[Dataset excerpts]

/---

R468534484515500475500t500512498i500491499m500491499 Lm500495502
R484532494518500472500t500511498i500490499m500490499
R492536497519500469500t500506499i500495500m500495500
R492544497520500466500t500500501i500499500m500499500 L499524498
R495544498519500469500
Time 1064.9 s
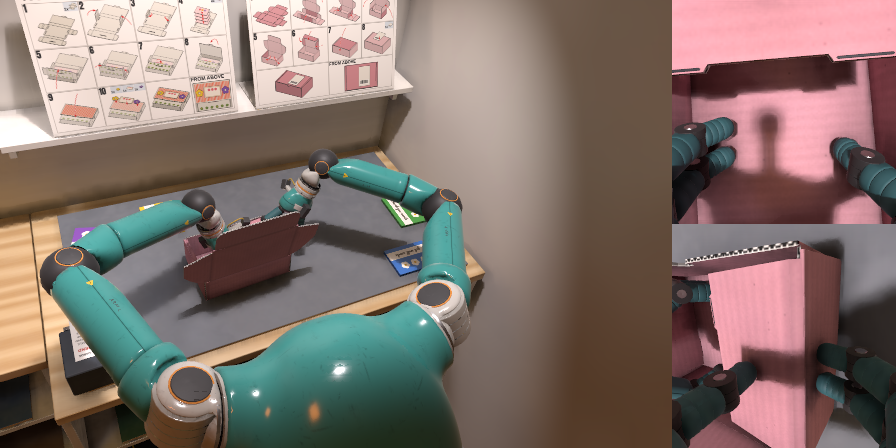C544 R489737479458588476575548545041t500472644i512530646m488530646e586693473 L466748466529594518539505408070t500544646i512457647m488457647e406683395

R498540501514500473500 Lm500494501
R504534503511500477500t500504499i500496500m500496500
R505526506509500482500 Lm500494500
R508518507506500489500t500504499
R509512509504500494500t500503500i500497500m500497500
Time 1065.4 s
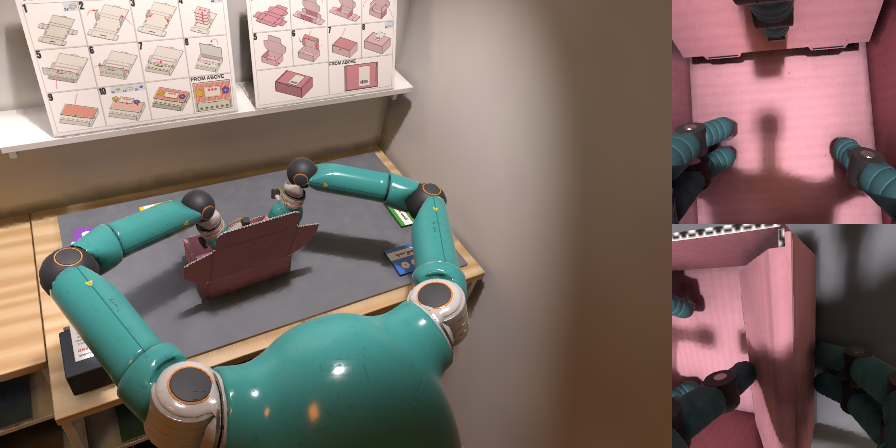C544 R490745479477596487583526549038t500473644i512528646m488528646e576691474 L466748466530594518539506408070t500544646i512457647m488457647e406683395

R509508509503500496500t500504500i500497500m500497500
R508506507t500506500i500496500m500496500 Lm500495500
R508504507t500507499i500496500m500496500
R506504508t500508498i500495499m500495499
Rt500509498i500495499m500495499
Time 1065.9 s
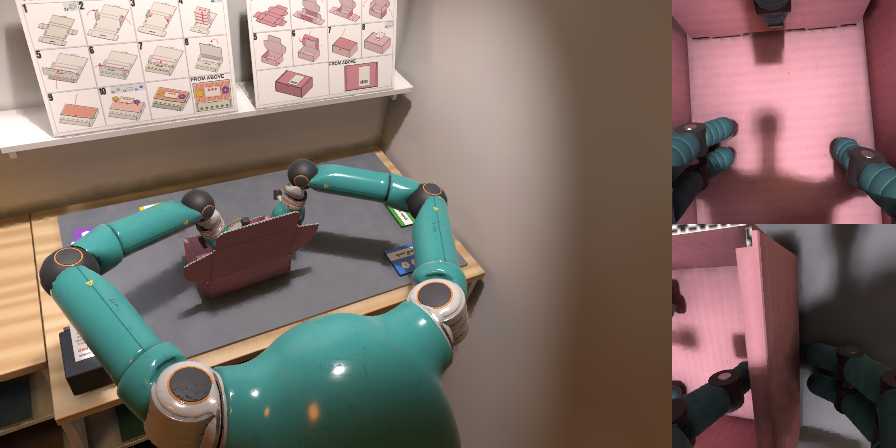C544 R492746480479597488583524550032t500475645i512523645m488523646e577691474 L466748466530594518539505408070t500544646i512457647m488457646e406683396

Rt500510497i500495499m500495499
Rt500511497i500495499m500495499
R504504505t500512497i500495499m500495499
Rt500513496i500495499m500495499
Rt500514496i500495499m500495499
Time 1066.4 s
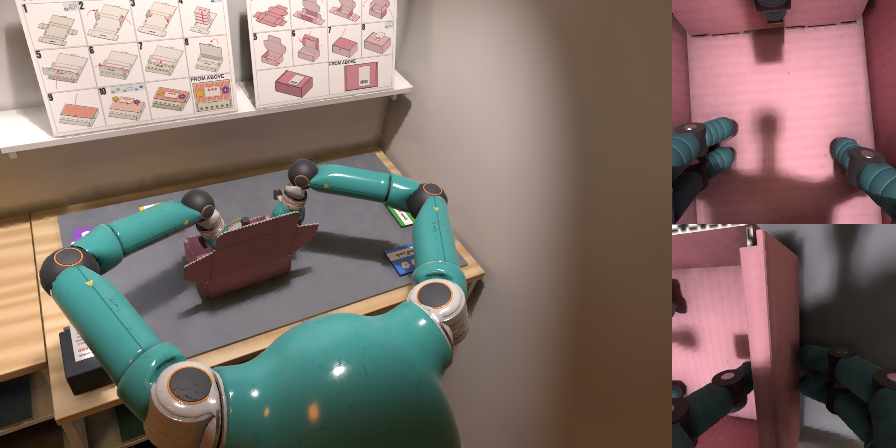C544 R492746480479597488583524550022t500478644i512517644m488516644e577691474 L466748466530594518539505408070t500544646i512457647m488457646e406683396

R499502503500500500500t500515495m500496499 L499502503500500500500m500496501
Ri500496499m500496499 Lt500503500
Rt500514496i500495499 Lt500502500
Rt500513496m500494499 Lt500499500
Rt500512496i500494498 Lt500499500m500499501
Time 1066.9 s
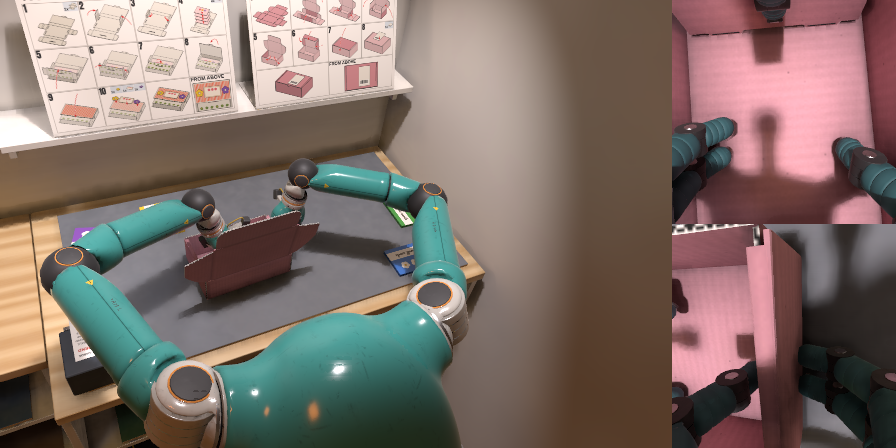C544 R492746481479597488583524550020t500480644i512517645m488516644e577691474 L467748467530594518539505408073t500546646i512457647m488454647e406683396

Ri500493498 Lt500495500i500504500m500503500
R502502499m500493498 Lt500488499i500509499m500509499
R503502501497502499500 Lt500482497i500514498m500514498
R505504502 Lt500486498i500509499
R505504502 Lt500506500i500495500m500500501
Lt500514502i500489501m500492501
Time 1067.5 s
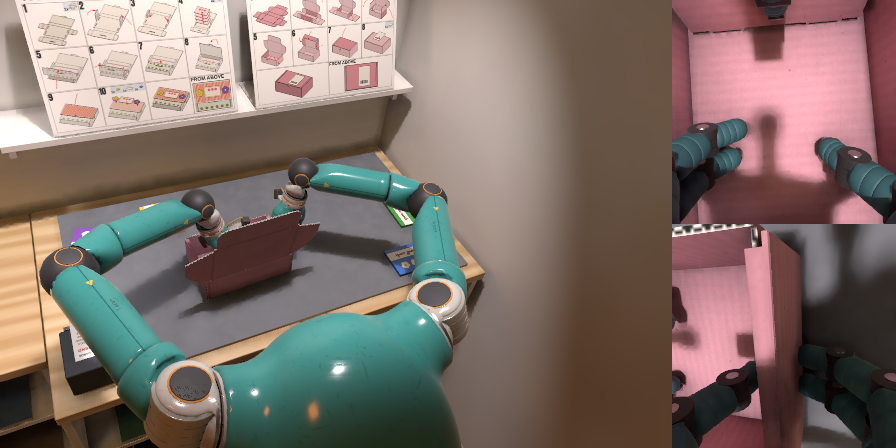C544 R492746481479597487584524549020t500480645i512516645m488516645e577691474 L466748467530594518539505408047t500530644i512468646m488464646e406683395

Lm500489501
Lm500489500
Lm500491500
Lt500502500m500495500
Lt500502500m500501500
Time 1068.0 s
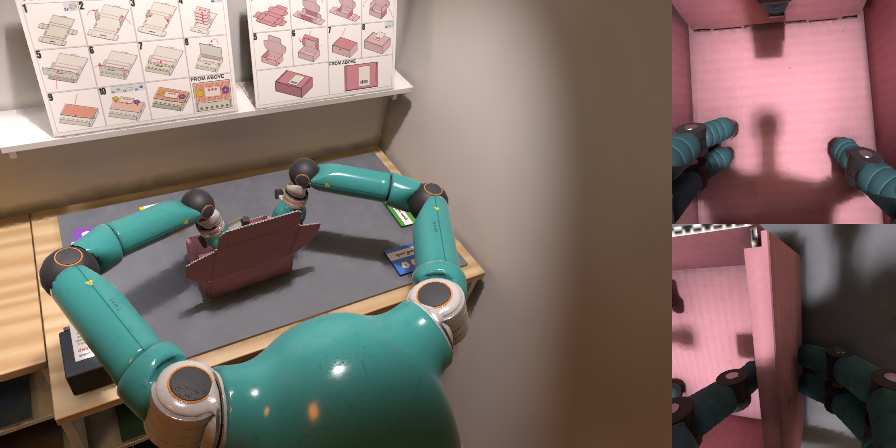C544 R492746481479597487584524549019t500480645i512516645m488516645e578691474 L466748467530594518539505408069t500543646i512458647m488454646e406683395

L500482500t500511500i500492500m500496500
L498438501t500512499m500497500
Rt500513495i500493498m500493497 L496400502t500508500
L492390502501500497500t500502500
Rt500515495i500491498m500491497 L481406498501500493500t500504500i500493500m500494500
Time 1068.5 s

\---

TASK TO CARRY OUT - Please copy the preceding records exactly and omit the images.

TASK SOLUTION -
R468534484515500475500t500512498i500491499m500491499 Lm500495502
R484532494518500472500t500511498i500490499m500490499
R492536497519500469500t500506499i500495500m500495500
R492544497520500466500t500500501i500499500m500499500 L499524498
R495544498519500469500
Time 1064.9 s
C544 R489737479458588476575548545041t500472644i512530646m488530646e586693473 L466748466529594518539505408070t500544646i512457647m488457647e406683395

R498540501514500473500 Lm500494501
R504534503511500477500t500504499i500496500m500496500
R505526506509500482500 Lm500494500
R508518507506500489500t500504499
R509512509504500494500t500503500i500497500m500497500
Time 1065.4 s
C544 R490745479477596487583526549038t500473644i512528646m488528646e576691474 L466748466530594518539506408070t500544646i512457647m488457647e406683395

R509508509503500496500t500504500i500497500m500497500
R508506507t500506500i500496500m500496500 Lm500495500
R508504507t500507499i500496500m500496500
R506504508t500508498i500495499m500495499
Rt500509498i500495499m500495499
Time 1065.9 s
C544 R492746480479597488583524550032t500475645i512523645m488523646e577691474 L466748466530594518539505408070t500544646i512457647m488457646e406683396

Rt500510497i500495499m500495499
Rt500511497i500495499m500495499
R504504505t500512497i500495499m500495499
Rt500513496i500495499m500495499
Rt500514496i500495499m500495499
Time 1066.4 s
C544 R492746480479597488583524550022t500478644i512517644m488516644e577691474 L466748466530594518539505408070t500544646i512457647m488457646e406683396

R499502503500500500500t500515495m500496499 L499502503500500500500m500496501
Ri500496499m500496499 Lt500503500
Rt500514496i500495499 Lt500502500
Rt500513496m500494499 Lt500499500
Rt500512496i500494498 Lt500499500m500499501
Time 1066.9 s
C544 R492746481479597488583524550020t500480644i512517645m488516644e577691474 L467748467530594518539505408073t500546646i512457647m488454647e406683396

Ri500493498 Lt500495500i500504500m500503500
R502502499m500493498 Lt500488499i500509499m500509499
R503502501497502499500 Lt500482497i500514498m500514498
R505504502 Lt500486498i500509499
R505504502 Lt500506500i500495500m500500501
Lt500514502i500489501m500492501
Time 1067.5 s
C544 R492746481479597487584524549020t500480645i512516645m488516645e577691474 L466748467530594518539505408047t500530644i512468646m488464646e406683395

Lm500489501
Lm500489500
Lm500491500
Lt500502500m500495500
Lt500502500m500501500
Time 1068.0 s
C544 R492746481479597487584524549019t500480645i512516645m488516645e578691474 L466748467530594518539505408069t500543646i512458647m488454646e406683395

L500482500t500511500i500492500m500496500
L498438501t500512499m500497500
Rt500513495i500493498m500493497 L496400502t500508500
L492390502501500497500t500502500
Rt500515495i500491498m500491497 L481406498501500493500t500504500i500493500m500494500
Time 1068.5 s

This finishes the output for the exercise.